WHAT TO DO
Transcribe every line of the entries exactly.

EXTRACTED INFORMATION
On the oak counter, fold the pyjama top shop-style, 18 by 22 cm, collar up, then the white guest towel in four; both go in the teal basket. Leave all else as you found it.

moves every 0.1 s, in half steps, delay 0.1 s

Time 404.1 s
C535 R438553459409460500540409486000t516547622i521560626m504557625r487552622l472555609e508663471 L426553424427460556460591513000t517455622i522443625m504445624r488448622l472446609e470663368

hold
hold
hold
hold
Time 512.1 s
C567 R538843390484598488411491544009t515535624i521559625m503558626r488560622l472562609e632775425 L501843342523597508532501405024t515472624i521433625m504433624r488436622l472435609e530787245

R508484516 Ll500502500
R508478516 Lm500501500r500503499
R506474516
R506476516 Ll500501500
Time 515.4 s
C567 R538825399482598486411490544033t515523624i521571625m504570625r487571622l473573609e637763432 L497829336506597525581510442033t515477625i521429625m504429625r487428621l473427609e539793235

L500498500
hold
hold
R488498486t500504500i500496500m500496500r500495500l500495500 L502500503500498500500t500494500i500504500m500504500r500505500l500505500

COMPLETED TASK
On the oak counter, fold the pyjama top shop-style, 18 by 22 cm, collar up, then the white guest towel in four; both go in the teal basket. Leave all else as you found it.

moves every 0.1 s, in half steps, delay 0.1 s

Time 404.1 s
C535 R438553459409460500540409486000t516547622i521560626m504557625r487552622l472555609e508663471 L426553424427460556460591513000t517455622i522443625m504445624r488448622l472446609e470663368

hold
hold
hold
hold
Time 512.1 s
C567 R538843390484598488411491544009t515535624i521559625m503558626r488560622l472562609e632775425 L501843342523597508532501405024t515472624i521433625m504433624r488436622l472435609e530787245

R508484516 Ll500502500
R508478516 Lm500501500r500503499
R506474516
R506476516 Ll500501500
Time 515.4 s
C567 R538825399482598486411490544033t515523624i521571625m504570625r487571622l473573609e637763432 L497829336506597525581510442033t515477625i521429625m504429625r487428621l473427609e539793235

L500498500
hold
hold
R488498486t500504500i500496500m500496500r500495500l500495500 L502500503500498500500t500494500i500504500m500504500r500505500l500505500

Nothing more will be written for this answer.